For he was late.

The five troopers were already galloping through the grape-garden toward the women's apartments and the King's sleeping rooms.

Their shouts of "The King! The King! Help for the martyrs! Help for the Holy War!" dumfoundered the court muezzin, who was going late to his prayers in the Pearl Mosque; the reckless hoofs sent a squatting bronze image of a gardener, threading jasmine chaplets for his gods peacefully in the pathway, flying into a rose bush.

"The King! The King! Help! Help!"

The women woke with the cry, confused, alarmed, surprised; save one or two who, creeping to the Queen's room, found her awake, excited, calling to her maids. "Too soon!" she echoed contemptuously. "Can a good thing come too soon? Quick, woman--I must see the King at once--nay, I will go as I am if it comes to that."

"The physician Ahsan-Oolah hath arrived as usual for the dawn pulse-feeling," protested the shocked tirewoman.

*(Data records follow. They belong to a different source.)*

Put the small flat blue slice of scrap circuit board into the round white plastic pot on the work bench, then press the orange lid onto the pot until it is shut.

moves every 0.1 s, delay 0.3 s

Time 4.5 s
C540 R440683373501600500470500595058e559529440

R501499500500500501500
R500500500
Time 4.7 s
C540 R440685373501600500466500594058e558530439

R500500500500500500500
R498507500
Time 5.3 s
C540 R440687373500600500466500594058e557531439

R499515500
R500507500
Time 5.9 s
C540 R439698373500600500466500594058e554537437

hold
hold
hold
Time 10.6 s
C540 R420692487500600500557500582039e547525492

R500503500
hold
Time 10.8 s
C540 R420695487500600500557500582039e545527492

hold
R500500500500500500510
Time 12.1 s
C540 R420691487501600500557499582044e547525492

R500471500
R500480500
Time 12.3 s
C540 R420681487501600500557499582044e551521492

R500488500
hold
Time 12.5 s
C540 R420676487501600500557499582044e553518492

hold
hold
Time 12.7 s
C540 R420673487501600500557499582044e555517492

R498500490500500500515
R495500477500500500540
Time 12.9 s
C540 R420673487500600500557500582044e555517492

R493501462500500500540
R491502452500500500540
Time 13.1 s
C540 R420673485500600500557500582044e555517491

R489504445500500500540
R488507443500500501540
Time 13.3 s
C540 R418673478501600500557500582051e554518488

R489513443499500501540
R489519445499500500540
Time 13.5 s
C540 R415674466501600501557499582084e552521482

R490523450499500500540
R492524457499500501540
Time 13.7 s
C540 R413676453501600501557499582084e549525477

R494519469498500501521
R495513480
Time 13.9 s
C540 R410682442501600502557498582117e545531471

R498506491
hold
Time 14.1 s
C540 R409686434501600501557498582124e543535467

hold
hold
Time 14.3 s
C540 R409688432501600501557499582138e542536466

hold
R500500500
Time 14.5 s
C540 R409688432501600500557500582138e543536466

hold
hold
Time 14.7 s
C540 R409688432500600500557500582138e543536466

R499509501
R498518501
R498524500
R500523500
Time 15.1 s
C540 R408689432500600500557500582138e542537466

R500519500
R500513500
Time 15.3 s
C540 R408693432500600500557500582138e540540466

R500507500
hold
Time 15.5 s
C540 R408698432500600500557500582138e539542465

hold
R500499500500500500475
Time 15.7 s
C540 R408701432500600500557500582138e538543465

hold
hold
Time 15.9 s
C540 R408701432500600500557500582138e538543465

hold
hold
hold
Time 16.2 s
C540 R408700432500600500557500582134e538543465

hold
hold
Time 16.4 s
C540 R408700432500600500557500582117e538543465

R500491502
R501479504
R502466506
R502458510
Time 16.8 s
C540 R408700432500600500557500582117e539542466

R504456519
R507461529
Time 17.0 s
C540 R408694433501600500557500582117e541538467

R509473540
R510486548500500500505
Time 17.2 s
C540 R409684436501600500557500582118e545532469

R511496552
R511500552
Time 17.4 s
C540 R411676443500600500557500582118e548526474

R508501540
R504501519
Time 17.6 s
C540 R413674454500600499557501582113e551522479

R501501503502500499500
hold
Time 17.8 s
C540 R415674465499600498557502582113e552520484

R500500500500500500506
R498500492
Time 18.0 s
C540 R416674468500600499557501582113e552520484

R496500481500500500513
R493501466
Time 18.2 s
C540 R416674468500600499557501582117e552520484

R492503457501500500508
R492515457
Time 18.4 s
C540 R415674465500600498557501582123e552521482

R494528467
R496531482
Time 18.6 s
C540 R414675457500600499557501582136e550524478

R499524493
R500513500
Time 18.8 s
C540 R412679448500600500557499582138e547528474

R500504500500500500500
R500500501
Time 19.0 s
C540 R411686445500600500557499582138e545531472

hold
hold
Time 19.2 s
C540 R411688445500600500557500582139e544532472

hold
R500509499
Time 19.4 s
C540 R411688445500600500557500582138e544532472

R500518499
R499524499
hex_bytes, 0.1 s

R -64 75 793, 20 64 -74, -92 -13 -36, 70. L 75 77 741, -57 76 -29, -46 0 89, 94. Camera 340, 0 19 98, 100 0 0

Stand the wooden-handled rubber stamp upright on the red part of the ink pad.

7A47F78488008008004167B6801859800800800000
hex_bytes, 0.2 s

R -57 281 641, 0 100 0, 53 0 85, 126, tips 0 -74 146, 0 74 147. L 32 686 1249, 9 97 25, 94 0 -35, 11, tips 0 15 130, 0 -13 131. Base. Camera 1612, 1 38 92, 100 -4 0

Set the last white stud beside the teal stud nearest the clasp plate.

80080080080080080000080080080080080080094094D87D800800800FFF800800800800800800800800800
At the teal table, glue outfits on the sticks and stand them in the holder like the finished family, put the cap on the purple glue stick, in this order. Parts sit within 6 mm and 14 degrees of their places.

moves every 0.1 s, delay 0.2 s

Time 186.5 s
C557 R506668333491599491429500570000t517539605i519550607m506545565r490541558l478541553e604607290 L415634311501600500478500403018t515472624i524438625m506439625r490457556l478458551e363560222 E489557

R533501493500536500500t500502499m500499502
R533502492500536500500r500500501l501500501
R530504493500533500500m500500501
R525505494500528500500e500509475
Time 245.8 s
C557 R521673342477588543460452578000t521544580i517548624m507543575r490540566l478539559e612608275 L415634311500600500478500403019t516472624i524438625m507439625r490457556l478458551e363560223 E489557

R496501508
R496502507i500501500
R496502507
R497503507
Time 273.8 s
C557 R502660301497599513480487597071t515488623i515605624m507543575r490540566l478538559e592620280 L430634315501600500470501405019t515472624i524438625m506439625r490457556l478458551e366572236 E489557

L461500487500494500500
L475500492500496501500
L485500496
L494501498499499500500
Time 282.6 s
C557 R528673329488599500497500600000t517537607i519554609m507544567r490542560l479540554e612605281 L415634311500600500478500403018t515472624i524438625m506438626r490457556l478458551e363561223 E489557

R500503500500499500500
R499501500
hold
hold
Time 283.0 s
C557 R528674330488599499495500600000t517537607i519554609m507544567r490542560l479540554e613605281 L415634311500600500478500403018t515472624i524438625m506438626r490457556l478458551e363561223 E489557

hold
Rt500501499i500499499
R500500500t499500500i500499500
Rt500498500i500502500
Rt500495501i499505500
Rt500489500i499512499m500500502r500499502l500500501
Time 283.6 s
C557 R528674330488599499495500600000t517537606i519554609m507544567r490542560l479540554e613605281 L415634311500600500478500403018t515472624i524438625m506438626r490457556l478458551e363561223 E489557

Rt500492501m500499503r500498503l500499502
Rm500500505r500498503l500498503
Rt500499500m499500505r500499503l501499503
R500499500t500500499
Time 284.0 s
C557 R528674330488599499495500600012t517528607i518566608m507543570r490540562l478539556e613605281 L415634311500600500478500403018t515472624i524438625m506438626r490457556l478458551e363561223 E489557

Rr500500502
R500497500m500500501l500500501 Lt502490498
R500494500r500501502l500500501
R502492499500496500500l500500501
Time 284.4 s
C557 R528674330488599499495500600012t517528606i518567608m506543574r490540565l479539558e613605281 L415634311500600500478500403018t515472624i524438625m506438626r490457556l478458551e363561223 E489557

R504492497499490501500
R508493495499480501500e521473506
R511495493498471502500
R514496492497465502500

"All the more need for hurry," retorted Zeenut Maihl. "Quick! Slippers and a veil! Thine will do, Fâtma; sure what makes thee decent----" She gave a spiteful laugh as she snatched it from the woman's head and passed to the door; but there she paused a second. "See if Hafzân be below. I bid her come early, so she should be. Tell her to write word to Hussan Askuri to dream as he never dreamed before! And see," her voice grew shriller, keener, "the rest of you have leave. Go! cozen every man you know, every man you meet. I care not how. Make their blood flow! I care not wherefore, so that it leaps and bounds, and would spill other blood that checked it." She clenched her hands as she passed on muttering to herself. "Ah! if he were a man--if his blood were not chilled with age--if I had someone----"

She broke off into smiles; for in the anteroom she entered was, man or no man, the representative of the Great Moghul.

"Ah, Zeenut!" he cried in tones of relief. "I would have sought thee." The trembling, shrunken figure in its wadded silk dressing gown paused and gave a backward glance at Ahsan-Oolah, whose shrewd face was full of alarm.

"Believe nothing, my liege!" he protested eagerly. "These rioters are boasters. Are there not two thousand British soldiers in Meerut? Their tale is not possible. They are cowards fled from defeat; liars, hoping to be saved at your expense. The thing is impossible."